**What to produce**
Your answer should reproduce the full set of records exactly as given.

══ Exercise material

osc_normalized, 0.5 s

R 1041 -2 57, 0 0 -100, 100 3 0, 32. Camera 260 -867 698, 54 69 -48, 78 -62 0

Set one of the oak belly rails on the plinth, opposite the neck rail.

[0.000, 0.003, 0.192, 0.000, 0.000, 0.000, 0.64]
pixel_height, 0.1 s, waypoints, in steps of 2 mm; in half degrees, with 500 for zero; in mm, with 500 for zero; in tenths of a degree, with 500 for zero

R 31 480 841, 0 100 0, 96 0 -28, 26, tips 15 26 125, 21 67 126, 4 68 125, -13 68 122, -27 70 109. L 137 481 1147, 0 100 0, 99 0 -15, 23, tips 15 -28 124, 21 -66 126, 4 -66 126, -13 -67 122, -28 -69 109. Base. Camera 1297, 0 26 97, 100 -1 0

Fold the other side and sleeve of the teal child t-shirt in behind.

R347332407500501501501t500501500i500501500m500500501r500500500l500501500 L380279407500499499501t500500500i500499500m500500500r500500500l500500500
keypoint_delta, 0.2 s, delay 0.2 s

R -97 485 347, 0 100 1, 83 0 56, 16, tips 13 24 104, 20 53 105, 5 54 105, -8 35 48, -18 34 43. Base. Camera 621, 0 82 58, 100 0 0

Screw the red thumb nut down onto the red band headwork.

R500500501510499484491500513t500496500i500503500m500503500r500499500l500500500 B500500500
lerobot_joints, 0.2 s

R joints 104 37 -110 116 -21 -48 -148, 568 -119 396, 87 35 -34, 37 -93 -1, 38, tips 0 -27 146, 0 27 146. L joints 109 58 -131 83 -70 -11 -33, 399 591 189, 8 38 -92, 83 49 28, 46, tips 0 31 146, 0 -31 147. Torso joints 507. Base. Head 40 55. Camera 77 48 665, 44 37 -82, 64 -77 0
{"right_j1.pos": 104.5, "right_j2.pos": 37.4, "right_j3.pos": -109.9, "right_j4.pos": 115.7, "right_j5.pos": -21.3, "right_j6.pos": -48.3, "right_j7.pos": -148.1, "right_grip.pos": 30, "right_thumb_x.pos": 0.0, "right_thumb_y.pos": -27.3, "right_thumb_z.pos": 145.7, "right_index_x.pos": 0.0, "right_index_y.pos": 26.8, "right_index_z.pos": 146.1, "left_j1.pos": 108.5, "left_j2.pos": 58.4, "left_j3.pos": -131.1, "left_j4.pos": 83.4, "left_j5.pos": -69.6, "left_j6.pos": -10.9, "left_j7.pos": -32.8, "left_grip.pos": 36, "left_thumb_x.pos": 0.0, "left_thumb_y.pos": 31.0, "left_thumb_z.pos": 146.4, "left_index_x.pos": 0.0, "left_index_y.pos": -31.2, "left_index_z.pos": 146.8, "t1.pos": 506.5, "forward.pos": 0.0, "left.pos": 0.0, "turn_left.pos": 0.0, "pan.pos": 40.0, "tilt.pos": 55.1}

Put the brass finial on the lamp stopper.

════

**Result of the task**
osc_normalized, 0.5 s

R 1041 -2 57, 0 0 -100, 100 3 0, 32. Camera 260 -867 698, 54 69 -48, 78 -62 0

Set one of the oak belly rails on the plinth, opposite the neck rail.

[0.000, 0.003, 0.192, 0.000, 0.000, 0.000, 0.64]
pixel_height, 0.1 s, waypoints, in steps of 2 mm; in half degrees, with 500 for zero; in mm, with 500 for zero; in tenths of a degree, with 500 for zero

R 31 480 841, 0 100 0, 96 0 -28, 26, tips 15 26 125, 21 67 126, 4 68 125, -13 68 122, -27 70 109. L 137 481 1147, 0 100 0, 99 0 -15, 23, tips 15 -28 124, 21 -66 126, 4 -66 126, -13 -67 122, -28 -69 109. Base. Camera 1297, 0 26 97, 100 -1 0

Fold the other side and sleeve of the teal child t-shirt in behind.

R347332407500501501501t500501500i500501500m500500501r500500500l500501500 L380279407500499499501t500500500i500499500m500500500r500500500l500500500
keypoint_delta, 0.2 s, delay 0.2 s

R -97 485 347, 0 100 1, 83 0 56, 16, tips 13 24 104, 20 53 105, 5 54 105, -8 35 48, -18 34 43. Base. Camera 621, 0 82 58, 100 0 0

Screw the red thumb nut down onto the red band headwork.

R500500501510499484491500513t500496500i500503500m500503500r500499500l500500500 B500500500
lerobot_joints, 0.2 s

R joints 104 37 -110 116 -21 -48 -148, 568 -119 396, 87 35 -34, 37 -93 -1, 38, tips 0 -27 146, 0 27 146. L joints 109 58 -131 83 -70 -11 -33, 399 591 189, 8 38 -92, 83 49 28, 46, tips 0 31 146, 0 -31 147. Torso joints 507. Base. Head 40 55. Camera 77 48 665, 44 37 -82, 64 -77 0
{"right_j1.pos": 104.5, "right_j2.pos": 37.4, "right_j3.pos": -109.9, "right_j4.pos": 115.7, "right_j5.pos": -21.3, "right_j6.pos": -48.3, "right_j7.pos": -148.1, "right_grip.pos": 30, "right_thumb_x.pos": 0.0, "right_thumb_y.pos": -27.3, "right_thumb_z.pos": 145.7, "right_index_x.pos": 0.0, "right_index_y.pos": 26.8, "right_index_z.pos": 146.1, "left_j1.pos": 108.5, "left_j2.pos": 58.4, "left_j3.pos": -131.1, "left_j4.pos": 83.4, "left_j5.pos": -69.6, "left_j6.pos": -10.9, "left_j7.pos": -32.8, "left_grip.pos": 36, "left_thumb_x.pos": 0.0, "left_thumb_y.pos": 31.0, "left_thumb_z.pos": 146.4, "left_index_x.pos": 0.0, "left_index_y.pos": -31.2, "left_index_z.pos": 146.8, "t1.pos": 506.5, "forward.pos": 0.0, "left.pos": 0.0, "turn_left.pos": 0.0, "pan.pos": 40.0, "tilt.pos": 55.1}

Put the brass finial on the lamp stopper.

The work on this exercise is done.